I have a question regarding the amp scaler working with multiple optimisers that step unevenly. The patterns looks as follows:
def do_train_step(wrapper, model_optimiser, contraint_optimiser, inputs):
# wrapper contains two nn.Modules: model and constraint,
# that both have their own optimiser: model_optimiser, constraint_optimiser
# and both interact with the inputs to form the loss
with torch.set_grad_enabled(True):
with autocast(enabled=True):
loss = wrapper(inputs)
# Gradients accumulate in here
scaler.scale(loss).backward()
# The model optimsier should only update once every < accumulate_n_batches_grad >
if (global_step + 1) % accumulate_n_batches_grad == 0:
# GRADIENT CLIPPING
if gradient_clipping:
# Unscales the loss of optimizer's assigned params in-place
scaler.unscale_(model_optimiser)
# Since the gradients of optimizer's assigned params are unscaled, clips as usual:
torch.nn.utils.clip_grad_norm_(wrapper.model.parameters(), 1.0)
# OPTIMISER STEP (first unscaled)
scaler.step(model_optimiser)
# AMP SCALER UPDATE
scaler.update()
# Zero the gradients only here
model_optimiser.zero_grad()
# LR Scheduler
lr_scheduler.step()
# The constraint optimiser should update every train step
scaler.step(constraint_optimiser)
constraint_optimiser.zero_grad()
return loss
But, this alternating pattern seems to break the amp scaling. I get the following error:
File "/home/cbarkhof/.local/lib/python3.6/site-packages/torch/cuda/amp/grad_scaler.py", line 302, in step
raise RuntimeError("step() has already been called since the last update().")
RuntimeError: step() has already been called since the last update().
which is about the scaler.step(constraint_optimiser).
If there is anyone that spots what might be going wrong here that would be very helpful.
I think you could either use two different scalers for each optimizer or alternatively use scaler.step() on the constraint_optimizer, if the inner block wasn’t executed.
After the inner code was already executed, the gradients should be already unscaled, which are used in the first optimizer.
However, I’m currently unsure about your use case and don’t know, if both optimizers are using a different subset of all parameters, are partially overlapping, or reuse the same parameters.
Could you explain the use case a bit more?
Also, I think you have a typo in the posted code snippet, as you are calling scaler.step(loss), while an optimizer would be needed.
Hi @ptrblck, thanks for your answer. You are right about the typo, I corrected it for clarity.
A bit more context:
The wrapper wraps two nn.Modules, the constraint and the model. They do not have any shared parameters. They do both interact with (parts of) the total loss. The loss composition looks something like:
The model optimises with gradients from the total_loss, while the constraint optimises only part of the loss (loss_2). I hope this makes it clearer.
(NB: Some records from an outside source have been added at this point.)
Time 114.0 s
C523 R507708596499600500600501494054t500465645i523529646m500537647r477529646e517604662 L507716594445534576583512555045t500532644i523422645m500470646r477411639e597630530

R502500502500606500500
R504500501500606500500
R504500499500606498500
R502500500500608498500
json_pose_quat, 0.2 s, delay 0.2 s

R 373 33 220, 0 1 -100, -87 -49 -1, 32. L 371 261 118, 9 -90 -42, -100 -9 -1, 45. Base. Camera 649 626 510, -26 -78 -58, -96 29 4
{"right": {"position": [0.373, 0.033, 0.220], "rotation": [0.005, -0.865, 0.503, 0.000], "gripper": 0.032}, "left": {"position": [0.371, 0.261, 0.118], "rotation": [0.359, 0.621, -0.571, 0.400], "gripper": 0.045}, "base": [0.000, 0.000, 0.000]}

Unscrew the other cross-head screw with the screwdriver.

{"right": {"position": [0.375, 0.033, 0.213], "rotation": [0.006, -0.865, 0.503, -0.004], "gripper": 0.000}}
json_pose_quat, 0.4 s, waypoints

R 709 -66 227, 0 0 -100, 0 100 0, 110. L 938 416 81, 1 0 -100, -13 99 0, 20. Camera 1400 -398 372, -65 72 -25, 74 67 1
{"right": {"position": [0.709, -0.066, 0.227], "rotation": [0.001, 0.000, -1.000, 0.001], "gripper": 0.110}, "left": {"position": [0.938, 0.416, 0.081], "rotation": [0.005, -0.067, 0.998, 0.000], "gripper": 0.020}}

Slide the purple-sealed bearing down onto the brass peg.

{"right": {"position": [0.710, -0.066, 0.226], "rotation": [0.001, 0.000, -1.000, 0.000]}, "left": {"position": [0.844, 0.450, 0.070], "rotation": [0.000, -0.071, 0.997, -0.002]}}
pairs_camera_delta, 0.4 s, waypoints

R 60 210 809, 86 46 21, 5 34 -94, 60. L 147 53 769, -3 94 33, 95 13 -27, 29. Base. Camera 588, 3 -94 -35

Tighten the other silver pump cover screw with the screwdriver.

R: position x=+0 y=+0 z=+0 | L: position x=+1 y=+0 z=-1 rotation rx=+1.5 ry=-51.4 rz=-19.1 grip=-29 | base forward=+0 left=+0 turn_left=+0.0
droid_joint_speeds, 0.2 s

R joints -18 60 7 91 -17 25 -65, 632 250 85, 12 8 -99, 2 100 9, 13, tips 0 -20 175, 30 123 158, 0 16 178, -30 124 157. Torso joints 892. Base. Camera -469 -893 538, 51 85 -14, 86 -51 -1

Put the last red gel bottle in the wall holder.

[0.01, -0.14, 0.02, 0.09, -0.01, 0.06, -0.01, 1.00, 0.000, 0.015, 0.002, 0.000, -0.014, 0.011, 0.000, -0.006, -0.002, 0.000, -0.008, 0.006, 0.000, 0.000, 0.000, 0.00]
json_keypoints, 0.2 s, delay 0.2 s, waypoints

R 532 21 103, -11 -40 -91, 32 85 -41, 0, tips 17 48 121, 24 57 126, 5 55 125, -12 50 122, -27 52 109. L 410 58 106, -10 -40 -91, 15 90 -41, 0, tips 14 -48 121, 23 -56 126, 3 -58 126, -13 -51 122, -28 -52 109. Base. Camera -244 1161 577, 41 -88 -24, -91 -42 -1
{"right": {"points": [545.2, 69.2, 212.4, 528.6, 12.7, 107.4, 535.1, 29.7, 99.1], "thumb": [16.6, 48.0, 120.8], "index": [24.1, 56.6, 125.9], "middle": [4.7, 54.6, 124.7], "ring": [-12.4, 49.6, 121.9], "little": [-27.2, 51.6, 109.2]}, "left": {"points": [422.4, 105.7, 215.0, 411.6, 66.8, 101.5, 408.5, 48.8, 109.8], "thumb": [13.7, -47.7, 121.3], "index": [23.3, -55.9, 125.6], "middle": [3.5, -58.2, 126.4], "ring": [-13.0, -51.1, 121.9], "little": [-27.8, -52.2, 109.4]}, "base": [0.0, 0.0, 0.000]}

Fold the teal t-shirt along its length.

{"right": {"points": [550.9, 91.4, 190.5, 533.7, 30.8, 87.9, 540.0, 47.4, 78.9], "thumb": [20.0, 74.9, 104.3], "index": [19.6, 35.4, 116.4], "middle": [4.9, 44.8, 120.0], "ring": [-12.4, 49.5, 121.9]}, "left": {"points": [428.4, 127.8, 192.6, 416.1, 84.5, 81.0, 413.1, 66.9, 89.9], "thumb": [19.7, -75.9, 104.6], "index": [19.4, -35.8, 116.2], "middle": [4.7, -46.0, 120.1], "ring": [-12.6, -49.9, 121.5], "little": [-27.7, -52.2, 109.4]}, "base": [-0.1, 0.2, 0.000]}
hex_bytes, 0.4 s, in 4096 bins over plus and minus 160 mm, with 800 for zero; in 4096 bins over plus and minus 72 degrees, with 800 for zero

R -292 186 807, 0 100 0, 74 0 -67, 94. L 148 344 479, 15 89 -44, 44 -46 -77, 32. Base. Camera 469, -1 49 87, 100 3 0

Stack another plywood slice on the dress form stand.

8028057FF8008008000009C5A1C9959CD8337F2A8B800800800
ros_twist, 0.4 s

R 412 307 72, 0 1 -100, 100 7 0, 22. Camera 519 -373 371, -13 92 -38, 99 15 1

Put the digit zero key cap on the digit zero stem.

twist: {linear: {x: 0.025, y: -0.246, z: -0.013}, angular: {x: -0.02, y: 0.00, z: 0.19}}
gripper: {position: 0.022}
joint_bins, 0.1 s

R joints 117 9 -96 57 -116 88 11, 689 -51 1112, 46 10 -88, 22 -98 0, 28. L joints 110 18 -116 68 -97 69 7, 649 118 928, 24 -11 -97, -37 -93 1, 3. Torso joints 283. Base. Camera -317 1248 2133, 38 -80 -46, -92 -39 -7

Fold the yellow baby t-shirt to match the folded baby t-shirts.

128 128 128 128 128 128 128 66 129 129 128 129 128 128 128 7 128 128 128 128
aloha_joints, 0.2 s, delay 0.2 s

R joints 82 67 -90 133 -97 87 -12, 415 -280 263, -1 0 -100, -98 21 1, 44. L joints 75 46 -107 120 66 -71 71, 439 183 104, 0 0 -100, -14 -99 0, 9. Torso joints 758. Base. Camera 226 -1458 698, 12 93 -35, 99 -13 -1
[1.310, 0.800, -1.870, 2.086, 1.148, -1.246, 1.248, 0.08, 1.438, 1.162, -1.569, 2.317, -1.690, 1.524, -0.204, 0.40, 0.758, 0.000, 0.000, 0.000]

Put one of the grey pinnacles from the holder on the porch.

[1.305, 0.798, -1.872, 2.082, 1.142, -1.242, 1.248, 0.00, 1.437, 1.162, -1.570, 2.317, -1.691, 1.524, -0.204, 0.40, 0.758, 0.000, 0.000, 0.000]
On your suggested solutions:
1. Using two scalers.
Would the following be valid?
model_scaled_loss = model_scaler.scale(loss)
constraint_scaled_loss = constraint_scaler.scale(loss)
loss.backward()
if (global_step + 1) % accumulate_n_batches_grad == 0:
# OPTIMISER STEP (first unscaled)
model_scaler.step(model_optimiser)
# AMP SCALER UPDATE
model_scaler.update()
# Zero the gradients only here
model_optimiser.zero_grad()
constraint_scaler.step(constraint_optimiser)
constraint_optimiser.zero_grad()
2. use scaler.step() on the constraint_optimizer , if the inner block wasn’t executed.
I am not sure what you mean by this. Are you saying only to execute scaler.step(constraint_optimiser) if scaler.step(model_optimiser) is not called (inner block execution)? I would think that both optimisers need explicit unscaling of the gradients, or don’t they? If both optimisers do not share parameters, would scaler.unscale_(model_optimiser) affect scaler.unscale_(constraint_optimiser) in any way then?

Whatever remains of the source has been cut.